Actively guide and watch the changes.
Sometimes the contradiction between children is not a real contradiction. Sometimes a word, a disagreeing look, or a different opinion, the child will think it is a contradiction. At this time, parents should ask why and tell their children to be tolerant and not to associate with classmates just because of a trivial matter. In the child's dissatisfaction, he may have forgotten the previous unhappiness and soon play with his classmates.
Don’t be impatient or impatient, understand the truth.
If the conflict between a child and a classmate is a combination of fist and fist, it is full of violence. Parents should be cautious at this time.
After parents know it, they should listen patiently to figure out the cause of the matter. Guide the child to tell the truth truthfully. Don't get angry when you hear your child quarrel, or scold your child, just get intolerable immediately and go to school to find someone else's child to be angry. Both of these situations are undesirable.
As long as there are conflicts between children, they are more or less wrong. Therefore, we must treat contradictions dialectically. First find the reason from the child himself, and tell the child what to do when encountering such a thing. Encourage children to dare to face their own mistakes. It is not a serious problem, let the child try to solve it by himself.
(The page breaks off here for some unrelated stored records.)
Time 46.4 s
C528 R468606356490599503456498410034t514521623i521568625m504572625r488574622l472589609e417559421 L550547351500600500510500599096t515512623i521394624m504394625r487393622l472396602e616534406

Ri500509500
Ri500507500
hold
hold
Be magnanimous and communicate with teachers and parents in a timely manner.
In case of serious conflict, parents should actively contact the teacher and solve it through the school. You can't go directly to other people's children and stand up for your own children. This will intensify conflicts between children. After getting in touch with the school, you should actively communicate with the parents of children who have conflicts, treat each other sincerely, and strive for mutual understanding, so that conflicts can be resolved. After all, every parent hopes to intensify their children's conflicts and affect their learning ive civil engineering.
You must be prepared and prepared to suffer.
Like any other skills, communication can only be learned in practice, not on paper. Real communication encounters problems is inevitable, there are collisions, running-in, compromises, learning from them, and grasping the way of harmonious relations between people. Parents and children should be fully psychologically prepared for the various problems encountered in communication, and be open-minded to accept, enjoy and bear. There is a moment of gain and loss in communication. However, how can you know what is not good for you? If you don’t give up, how can you gain? Looking at the loss dialectically for a long time, the heart can relax and be grateful for the loss. The child can really let go of the burden, communicate boldly, and enjoy the communication process. The happiness and experience in the real world go beyond the cycle of fear of loss.
Follow the principles of getting along with classmates.
Parents need to guide their children patiently, abide by the principles of respect, trust, sincerity, and kindness. Respecting students means respecting themselves; trusting students to win friendship; treating Jinshi sincerely; being kind and helping each other. If you want others to treat you, you must treat others first.